Untuk proses pematangan ini diajukan berbagai macam hipotesa.
1. TEORI PERBANDINGAN KARBON ('CARBON - RATIO') DARI WHITE. White (1915) menghubungkan terjadinya perubahan minyak bumi dengan metamorfisme regional, sebagaiman diperlihatkan pada perubahan barubara. Berdasarkan penelitiannya di pegunungan Appalachia disimpulkannya bahwa minyak bumi yang bertingkat paling rendah ditemukan di daerah dengan formasi yang mengandung endapan karbonan yang paling sedikit terubah. Minyak bumi yang lebih tinggi tingkatannya ditemukan di daerah dengan perubahan zat organik yang lebih lanjut, seperti misalnya, batubara sub-bitumina. Di daerah batubara - bitumina tingkatan minyak buminya akan lebih tinggi lagi.
Jika perubahan residu karbon melampui 65 persen atau mungkin 75 persen dari karbon tetap dalam batubara murni, maka distilat minyak bumi terdapat berbagai gas pada temperatur batuan. Teori ini kembali lagi diungkapkan oleh Landes (1967) yang mengkorelasikan langsung antara cara terdapatnya jenis minyak serta gas bumi dengan tingkatan batubara (coal ranks) dan menyebutnya sebagai proses eometamorfisma.
2. FRAKSI MINYAK DALAM BATUAN (DAY, 1916).
Teori ini mengemukakan bahwa pendewasaan disebabkan karena fraksinasi minyak bumi dalam serpih lempung/batuan induknya. pada waktu migrasi, hidrokarbon yang tidak jenuh (naften, aromat) akan melekat pada lempung karena kapilaritas. dengan demikian minyak bumi yang bermigrasi akan lebih matang.
3. HUBUNGAN BERAT JENIS (DERAJAT API) MINYAK BUMI TERHADAP UMUR DAN KEDALAMAN.
Barton (1934) menemukan dari beberapa penelitiannya di daerah Gulfcoast, bahwa untuk umur yang sama, maka dalam terdapatnya minyak bumi makin meningkat kadar fraksi ringan dan derajat API-nya. Demikian pula untuk kedalaman yang sama, makin tua umurnya makin ringan minyak buminya. Hal yang sama ditemukan oleh McNab, Smith, dan Betts (1952).
KESIMPULAN YANG DAPAT DIAMBIL : makin dalam terdapatnya minyak bumi dan makin tua umurnya minyak bumi makin meningkatlah perbandingan hidrogen/karbon. Namun dalam hal gas, maka ditemukan keadaan sebaliknya, makin dalam dan makin tua gas tersebut, perbandingan hidrogen/karbon makin menurun.

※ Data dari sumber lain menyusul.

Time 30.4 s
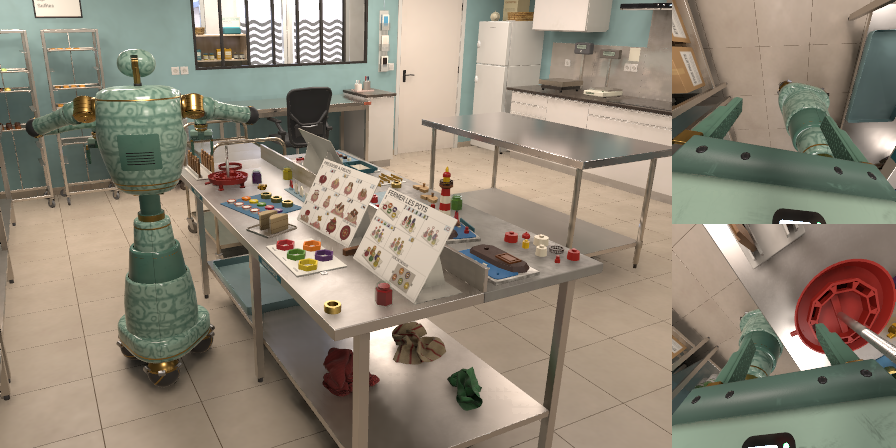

Dalam hal ini sumber organik minyak bumi serta lingkungan pengendapan batuan induk harus diperhitungkan, karena fasies merupakan faktor yang lebih kuat daripada kedalaman dan umur. Berbagai proses pendewasaan karena kedalaman dan umur yang telah diusulkan, yaitu :
a. Hidrogenasi dan metilisasi. Dalam proses ini hidrokarbon yang tidak jenuh dijenuhi dengan hidrogen atau metil, dan merubah hidrokarbon siklis menjadi alifat. sebagai kemungkinan sumber hidrogen bebas diusulkan oleh Whitehead dan Breger (1960) cara iradiasi partikel alpa, sebagaimana tersirat dalam teorinya mengenai transformasi zat organik minyak bumi. Sumber lain adalah hasil aktivitas bakteri seperti dikemukakan oleh Zobell (1947).
b. Reaksi katalitis dan 'cracking'. Peninggian temperatur dan pengaktifan katalisator akan mematahkan hidrokarbon berat menjadi hidrokarbon ringan/parafin.
c. aromatisasi. Erdman (1965) mengajukan proses konversi yang terjadi karena penurunan progresif dalam daya larut minyak bumi dari zat aspal, yang khas merupakan penyusunan minyak muda atau minyak primitif. hal ini merupakan suatu polimerisasi senyawa aromatik menjadi kompleks aspal. Dengan demikian zat naften dan aromat akan ketinggalan, dan minyak yang bermigrasi akan menjadi lebih bersifat parafin. Pada proses ini atom hidrogen akan dilepaskan.
d. Migrasi pemisahan dari fasa (Silverman, 1965). Konsepsi ini meliputi pemisahan secara fisik satu fasa dari sistem reservoir minyak bumi berfasa dua, yang kemudian yang diikuti oleh migrasi dari fasa yang telah dipisahkan dari reservoir asalnya. Hal ini meliputi pula penurunan tekanan untuk mendapatkan dua fasa (cairan dan uap).